We affirm the judgment on the plaintiffs’ section 11 and section 12(2) claims and dismiss the plaintiffs’ class certification and the underwriters’ section 12(2) appeals for lack of appellate jurisdiction and remand to the district court for further proceedings.

. Section 11(a) provides in pertinent part:

In case any part of the registration statement, when such part became effective, contained an untrue statement of a material fact or omitted to state a material fact required to be stated therein or necessary to make the statements therein not misleading, any person acquiring such security (unless it is proved that at the time of such acquisition he knew of such untruth or omission) may, either at law or in equity, in any court of competent jurisdiction, sue—
(1) every person who signed the registration statement;
(5) every underwriter with respect to such security.

15 U.S.C. § 77k(a).

. This study "focused strictly on Oryx’s price behavior and assumed stable market conditions.” J.App. at 674. The study appears to be the most germane statistical evidence offered at trial because it purports to evaluate Oryx stock's performance in relation to the performance it would have experienced if the defendants had not committed and publicly disclosed the error. The test's results "support[ ] the hypothesis that Oryx’s price change over the period” from its initial offering date to the time of suit "was consistent with reasonably assumed chance laws operative under normal circumstances.” Id.

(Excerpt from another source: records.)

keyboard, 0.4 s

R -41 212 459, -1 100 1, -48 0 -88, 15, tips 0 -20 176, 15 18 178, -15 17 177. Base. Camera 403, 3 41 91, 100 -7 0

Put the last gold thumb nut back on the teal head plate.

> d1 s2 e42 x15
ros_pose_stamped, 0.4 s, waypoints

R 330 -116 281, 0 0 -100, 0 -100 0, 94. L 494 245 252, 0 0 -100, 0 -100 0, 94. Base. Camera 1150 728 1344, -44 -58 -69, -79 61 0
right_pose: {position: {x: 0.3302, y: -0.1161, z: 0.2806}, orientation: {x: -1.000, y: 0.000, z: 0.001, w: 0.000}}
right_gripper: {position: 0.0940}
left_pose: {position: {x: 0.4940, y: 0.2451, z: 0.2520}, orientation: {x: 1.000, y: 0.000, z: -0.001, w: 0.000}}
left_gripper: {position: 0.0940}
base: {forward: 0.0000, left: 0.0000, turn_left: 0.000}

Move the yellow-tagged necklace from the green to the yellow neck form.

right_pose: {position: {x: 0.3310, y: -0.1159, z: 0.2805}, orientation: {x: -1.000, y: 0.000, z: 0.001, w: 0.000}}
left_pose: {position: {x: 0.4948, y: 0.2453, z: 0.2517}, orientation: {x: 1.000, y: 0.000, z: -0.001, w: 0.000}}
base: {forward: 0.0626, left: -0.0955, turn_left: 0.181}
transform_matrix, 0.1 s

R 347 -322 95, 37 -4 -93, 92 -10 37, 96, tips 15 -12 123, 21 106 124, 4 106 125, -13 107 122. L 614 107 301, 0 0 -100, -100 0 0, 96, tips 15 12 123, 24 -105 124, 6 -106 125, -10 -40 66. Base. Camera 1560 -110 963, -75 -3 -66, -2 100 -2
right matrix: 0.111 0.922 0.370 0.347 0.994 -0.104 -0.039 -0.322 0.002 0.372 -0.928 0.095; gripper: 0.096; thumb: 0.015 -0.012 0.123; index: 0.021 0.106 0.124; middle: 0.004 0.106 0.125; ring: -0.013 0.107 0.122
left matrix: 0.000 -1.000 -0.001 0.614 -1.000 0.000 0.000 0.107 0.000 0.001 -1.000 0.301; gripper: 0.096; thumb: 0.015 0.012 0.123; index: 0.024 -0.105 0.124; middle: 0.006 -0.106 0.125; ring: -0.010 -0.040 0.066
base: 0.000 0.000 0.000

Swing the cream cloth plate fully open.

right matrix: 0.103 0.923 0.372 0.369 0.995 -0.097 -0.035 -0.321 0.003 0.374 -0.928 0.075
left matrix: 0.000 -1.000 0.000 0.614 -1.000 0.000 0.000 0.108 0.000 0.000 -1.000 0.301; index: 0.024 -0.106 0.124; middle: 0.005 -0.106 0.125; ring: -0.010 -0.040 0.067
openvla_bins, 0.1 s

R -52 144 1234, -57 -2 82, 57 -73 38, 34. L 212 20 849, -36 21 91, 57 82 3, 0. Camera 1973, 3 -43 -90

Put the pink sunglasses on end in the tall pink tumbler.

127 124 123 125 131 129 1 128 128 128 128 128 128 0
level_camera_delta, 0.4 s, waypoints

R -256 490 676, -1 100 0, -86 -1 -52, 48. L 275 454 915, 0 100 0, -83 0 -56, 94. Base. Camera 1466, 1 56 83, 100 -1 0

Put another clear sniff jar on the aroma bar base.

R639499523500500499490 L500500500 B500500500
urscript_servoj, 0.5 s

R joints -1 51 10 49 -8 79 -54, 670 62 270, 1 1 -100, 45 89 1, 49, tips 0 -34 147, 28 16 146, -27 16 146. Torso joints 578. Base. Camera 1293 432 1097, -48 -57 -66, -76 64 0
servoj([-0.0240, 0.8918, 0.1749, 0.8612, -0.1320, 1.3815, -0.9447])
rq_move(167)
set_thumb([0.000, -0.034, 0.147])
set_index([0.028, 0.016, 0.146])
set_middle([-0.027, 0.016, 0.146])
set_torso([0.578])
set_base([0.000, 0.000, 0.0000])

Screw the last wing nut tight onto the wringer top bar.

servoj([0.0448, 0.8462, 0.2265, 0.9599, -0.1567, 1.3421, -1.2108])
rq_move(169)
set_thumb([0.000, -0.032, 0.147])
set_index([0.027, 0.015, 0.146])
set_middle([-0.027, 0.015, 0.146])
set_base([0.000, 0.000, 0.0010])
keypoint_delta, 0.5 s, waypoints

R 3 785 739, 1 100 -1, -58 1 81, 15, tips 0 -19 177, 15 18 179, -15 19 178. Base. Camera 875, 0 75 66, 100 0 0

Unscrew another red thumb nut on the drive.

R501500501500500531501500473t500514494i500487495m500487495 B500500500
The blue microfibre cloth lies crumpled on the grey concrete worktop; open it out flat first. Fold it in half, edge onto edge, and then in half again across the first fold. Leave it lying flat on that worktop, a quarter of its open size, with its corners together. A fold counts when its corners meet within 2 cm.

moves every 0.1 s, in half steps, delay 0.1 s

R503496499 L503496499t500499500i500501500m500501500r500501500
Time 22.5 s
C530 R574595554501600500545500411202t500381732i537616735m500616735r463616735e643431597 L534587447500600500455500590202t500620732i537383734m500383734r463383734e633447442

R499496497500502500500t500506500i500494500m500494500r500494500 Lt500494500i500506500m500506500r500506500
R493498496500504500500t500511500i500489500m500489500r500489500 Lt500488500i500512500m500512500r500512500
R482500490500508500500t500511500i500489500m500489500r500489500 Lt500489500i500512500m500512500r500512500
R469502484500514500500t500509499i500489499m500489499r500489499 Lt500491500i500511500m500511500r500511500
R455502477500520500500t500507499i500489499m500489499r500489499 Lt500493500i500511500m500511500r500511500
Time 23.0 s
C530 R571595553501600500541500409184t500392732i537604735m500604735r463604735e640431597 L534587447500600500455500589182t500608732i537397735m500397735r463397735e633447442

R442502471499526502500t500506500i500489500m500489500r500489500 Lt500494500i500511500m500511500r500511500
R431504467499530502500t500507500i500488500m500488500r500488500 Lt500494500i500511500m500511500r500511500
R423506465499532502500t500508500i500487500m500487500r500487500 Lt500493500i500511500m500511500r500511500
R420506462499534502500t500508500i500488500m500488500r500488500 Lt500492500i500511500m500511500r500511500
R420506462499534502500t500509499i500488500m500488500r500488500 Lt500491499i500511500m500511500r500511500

The study, however, concedes: “It should be kept in mind ... that a statistical test of hypothesis cannot prove a hypothesis to be true; it can only assert with a certain measure of confidence that statistical evidence either rejects or does not reject the hypothesis." J.App. at 678. The study thus demonstrates the danger of relying on bare statistical analysis. See Spaulding v. University of Washington, 740 F.2d 686, 703 (9th Cir.) ("statistical evidence has an inherently slippery nature and can be exaggerated, oversimplified, or distorted to create support for a position that is not otherwise supported by the evidence") (citations omitted), cert. denied, 469 U.S. 1036, 105 S.Ct. 511, 83 L.Ed.2d 401 (1984); Note, Judicial Refinement of Statistical Evidence in Title VII Cases, 13 Conn.L.Rev. 515, 525 (1981).